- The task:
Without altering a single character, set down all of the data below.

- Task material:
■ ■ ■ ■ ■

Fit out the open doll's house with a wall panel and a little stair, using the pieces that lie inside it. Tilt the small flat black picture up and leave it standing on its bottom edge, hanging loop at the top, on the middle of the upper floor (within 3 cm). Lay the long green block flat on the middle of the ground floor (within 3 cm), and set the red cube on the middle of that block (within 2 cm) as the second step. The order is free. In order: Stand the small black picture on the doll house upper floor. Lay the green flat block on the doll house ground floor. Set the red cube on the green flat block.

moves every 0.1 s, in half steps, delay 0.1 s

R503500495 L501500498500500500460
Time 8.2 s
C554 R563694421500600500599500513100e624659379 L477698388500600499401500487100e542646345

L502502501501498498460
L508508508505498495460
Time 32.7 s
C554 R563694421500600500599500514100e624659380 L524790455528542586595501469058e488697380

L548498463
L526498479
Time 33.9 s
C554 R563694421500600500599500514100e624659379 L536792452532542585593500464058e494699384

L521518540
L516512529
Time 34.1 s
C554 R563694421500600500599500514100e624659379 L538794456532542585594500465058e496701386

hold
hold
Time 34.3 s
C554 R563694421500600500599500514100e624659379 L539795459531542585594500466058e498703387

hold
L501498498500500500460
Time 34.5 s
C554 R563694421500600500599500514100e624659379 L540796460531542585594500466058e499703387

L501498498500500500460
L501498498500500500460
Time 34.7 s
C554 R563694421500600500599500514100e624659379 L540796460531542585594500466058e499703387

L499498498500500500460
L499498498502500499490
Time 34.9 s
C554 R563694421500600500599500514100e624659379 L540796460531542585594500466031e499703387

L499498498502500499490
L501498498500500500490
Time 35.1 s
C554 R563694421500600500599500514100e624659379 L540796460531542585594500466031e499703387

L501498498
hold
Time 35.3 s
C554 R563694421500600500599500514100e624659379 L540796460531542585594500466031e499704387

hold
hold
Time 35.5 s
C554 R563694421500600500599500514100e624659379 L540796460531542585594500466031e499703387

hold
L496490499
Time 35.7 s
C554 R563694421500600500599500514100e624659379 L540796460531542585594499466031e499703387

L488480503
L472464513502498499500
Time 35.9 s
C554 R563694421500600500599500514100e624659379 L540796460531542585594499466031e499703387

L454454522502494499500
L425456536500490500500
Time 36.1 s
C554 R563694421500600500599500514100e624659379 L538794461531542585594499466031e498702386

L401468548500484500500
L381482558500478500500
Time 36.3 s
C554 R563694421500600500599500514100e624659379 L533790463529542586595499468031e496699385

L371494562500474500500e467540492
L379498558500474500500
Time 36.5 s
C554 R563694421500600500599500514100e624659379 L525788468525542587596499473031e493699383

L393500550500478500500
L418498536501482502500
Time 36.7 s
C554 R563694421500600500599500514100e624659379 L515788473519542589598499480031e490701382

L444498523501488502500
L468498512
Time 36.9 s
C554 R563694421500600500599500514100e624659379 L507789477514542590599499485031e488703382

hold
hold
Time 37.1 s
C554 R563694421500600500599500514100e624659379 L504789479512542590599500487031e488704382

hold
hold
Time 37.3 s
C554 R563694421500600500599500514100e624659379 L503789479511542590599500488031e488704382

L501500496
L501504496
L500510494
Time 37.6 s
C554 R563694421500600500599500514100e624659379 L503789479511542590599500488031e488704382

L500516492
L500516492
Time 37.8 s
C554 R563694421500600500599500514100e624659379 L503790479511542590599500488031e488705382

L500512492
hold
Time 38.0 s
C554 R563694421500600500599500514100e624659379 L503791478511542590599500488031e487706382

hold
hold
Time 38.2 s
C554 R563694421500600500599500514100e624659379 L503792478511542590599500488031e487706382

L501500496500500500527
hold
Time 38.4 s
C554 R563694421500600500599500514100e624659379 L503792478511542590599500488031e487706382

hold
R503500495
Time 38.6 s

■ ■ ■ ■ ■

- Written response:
Fit out the open doll's house with a wall panel and a little stair, using the pieces that lie inside it. Tilt the small flat black picture up and leave it standing on its bottom edge, hanging loop at the top, on the middle of the upper floor (within 3 cm). Lay the long green block flat on the middle of the ground floor (within 3 cm), and set the red cube on the middle of that block (within 2 cm) as the second step. The order is free. In order: Stand the small black picture on the doll house upper floor. Lay the green flat block on the doll house ground floor. Set the red cube on the green flat block.

moves every 0.1 s, in half steps, delay 0.1 s

R503500495 L501500498500500500460
Time 8.2 s
C554 R563694421500600500599500513100e624659379 L477698388500600499401500487100e542646345

L502502501501498498460
L508508508505498495460
Time 32.7 s
C554 R563694421500600500599500514100e624659380 L524790455528542586595501469058e488697380

L548498463
L526498479
Time 33.9 s
C554 R563694421500600500599500514100e624659379 L536792452532542585593500464058e494699384

L521518540
L516512529
Time 34.1 s
C554 R563694421500600500599500514100e624659379 L538794456532542585594500465058e496701386

hold
hold
Time 34.3 s
C554 R563694421500600500599500514100e624659379 L539795459531542585594500466058e498703387

hold
L501498498500500500460
Time 34.5 s
C554 R563694421500600500599500514100e624659379 L540796460531542585594500466058e499703387

L501498498500500500460
L501498498500500500460
Time 34.7 s
C554 R563694421500600500599500514100e624659379 L540796460531542585594500466058e499703387

L499498498500500500460
L499498498502500499490
Time 34.9 s
C554 R563694421500600500599500514100e624659379 L540796460531542585594500466031e499703387

L499498498502500499490
L501498498500500500490
Time 35.1 s
C554 R563694421500600500599500514100e624659379 L540796460531542585594500466031e499703387

L501498498
hold
Time 35.3 s
C554 R563694421500600500599500514100e624659379 L540796460531542585594500466031e499704387

hold
hold
Time 35.5 s
C554 R563694421500600500599500514100e624659379 L540796460531542585594500466031e499703387

hold
L496490499
Time 35.7 s
C554 R563694421500600500599500514100e624659379 L540796460531542585594499466031e499703387

L488480503
L472464513502498499500
Time 35.9 s
C554 R563694421500600500599500514100e624659379 L540796460531542585594499466031e499703387

L454454522502494499500
L425456536500490500500
Time 36.1 s
C554 R563694421500600500599500514100e624659379 L538794461531542585594499466031e498702386

L401468548500484500500
L381482558500478500500
Time 36.3 s
C554 R563694421500600500599500514100e624659379 L533790463529542586595499468031e496699385

L371494562500474500500e467540492
L379498558500474500500
Time 36.5 s
C554 R563694421500600500599500514100e624659379 L525788468525542587596499473031e493699383

L393500550500478500500
L418498536501482502500
Time 36.7 s
C554 R563694421500600500599500514100e624659379 L515788473519542589598499480031e490701382

L444498523501488502500
L468498512
Time 36.9 s
C554 R563694421500600500599500514100e624659379 L507789477514542590599499485031e488703382

hold
hold
Time 37.1 s
C554 R563694421500600500599500514100e624659379 L504789479512542590599500487031e488704382

hold
hold
Time 37.3 s
C554 R563694421500600500599500514100e624659379 L503789479511542590599500488031e488704382

L501500496
L501504496
L500510494
Time 37.6 s
C554 R563694421500600500599500514100e624659379 L503789479511542590599500488031e488704382

L500516492
L500516492
Time 37.8 s
C554 R563694421500600500599500514100e624659379 L503790479511542590599500488031e488705382

L500512492
hold
Time 38.0 s
C554 R563694421500600500599500514100e624659379 L503791478511542590599500488031e487706382

hold
hold
Time 38.2 s
C554 R563694421500600500599500514100e624659379 L503792478511542590599500488031e487706382

L501500496500500500527
hold
Time 38.4 s
C554 R563694421500600500599500514100e624659379 L503792478511542590599500488031e487706382

hold
R503500495
Time 38.6 s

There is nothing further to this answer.